As much as I fantasize about social media being wiped out Tyler Durden–debt-style so we’re all living everything offline, Milton taught me that the mind can make a hell of any space, digital or otherwise. I’m watching My So-Called Life on Hulu, and I’m struck by how the characters are always moping in bed and sulking in the bathroom but never, ever scrolling. I wasn’t on social media in high school either, but I worried about being liked and doing well. Which is to say that a lot of my online problems are similar to my IRL ones — feeling unloved, overwhelmed, busy-bored, and anxious — and they probably aren’t going away anytime soon.

That doesn’t mean I can’t tilt the scales toward more analog interaction, though. With Nicole, I’m able to work through stuff I’d feel silly paying a co-pay for, and maybe even verbalizing, which is probably why I never utilize the audio-message feature (Nicole does leave me a few messages). I’d expected her to help me set goals, or send me guidelines for using social media, or have some sort of social-media-specific rubric, but it really felt more like standard, albeit somewhat generic, talk therapy: I would tell her what’s bothering me, she would reaffirm that it sounded bothersome, then ask me to elaborate.

Like my actual therapist — and the real-estate agent who sold us our house, and the stylist who cuts my hair, and most professionals I’ve worked with excluding a dog trainer — Nicole never tells me what to do. She gives me suggestions: logging onto each platform just twice a day and seeing what that feels like; envisioning “not looking towards anyone for approval, feeling very secure with minimal insecurities and not perseverating on things”; changing my settings on Facebook to get alerts when only my close friends post, so I don’t worry about missing out on something important.

Nicole likens her methods to weight loss, pointing out that anyone can follow a 1,200-calorie diet for a while and drop pounds, but to keep it off in the long term, you have to understand the emotional reasons you might be overeating. And with each interaction, I do become a little more self-aware. When you tell someone repeatedly that scrolling through Facebook feels pointless, eventually you feel pretty dumb doing it for the umpteenth time.

Working with her increases my awareness to the point that it’s hard to operate on autopilot. Eventually, I’m able to catch myself just before I tap an icon, and ask why I’m doing it (“I don’t feel like revising this story”) and how I can change course (sometimes I set a timer for an hour and commit to just that much work, or I tell myself I can go water the plants before buckling down). When I catch myself rolling my eyes at another picture of someone’s Blue Apron ramen, or their abs peeking out from under a knotted tank, I hit unfollow. It’s not that Nicole instructed me to do any of that, she just helped me see how important it was that I do something to stop making myself so miserable.
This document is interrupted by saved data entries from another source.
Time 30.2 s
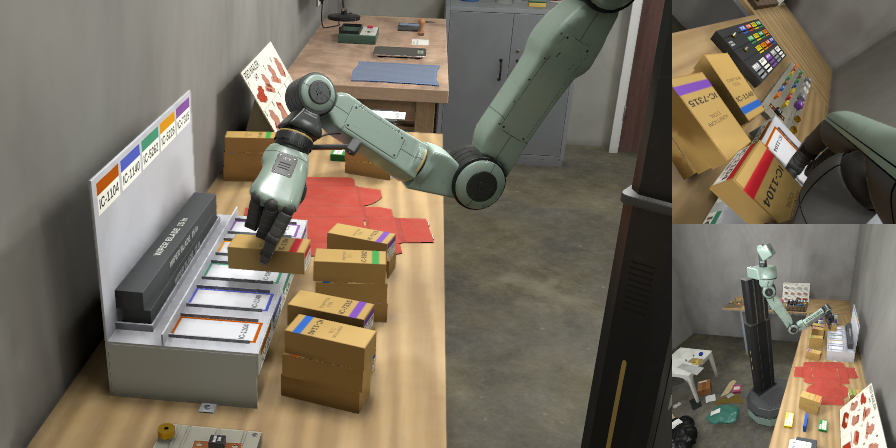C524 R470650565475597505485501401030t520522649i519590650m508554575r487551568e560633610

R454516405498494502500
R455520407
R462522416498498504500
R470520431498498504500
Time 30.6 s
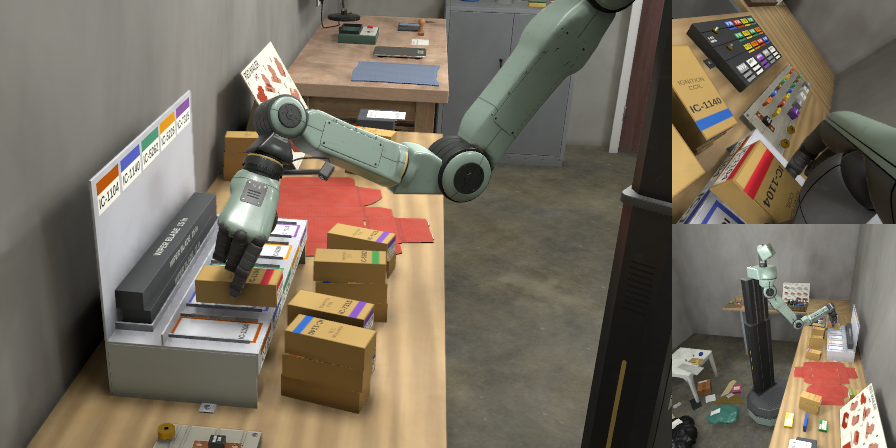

But by strengthening my resolve to spend less time online and make better use of it, Nicole has rendered her own app-based service increasingly unattractive, and I quit at the two-month mark. It’s hard to imagine continuing the program for another month, and it’s even harder to think about someone else spending years messaging with someone about grief or abuse or crippling anxiety. While Talkspace’s motto is “therapy for how we live today” — unlimited, always on, and in sentences reworked on a keyboard — I prefer the antidotal confines of my therapist’s office. I go there every Wednesday afternoon, and sometimes I even swing by the post office on my way home.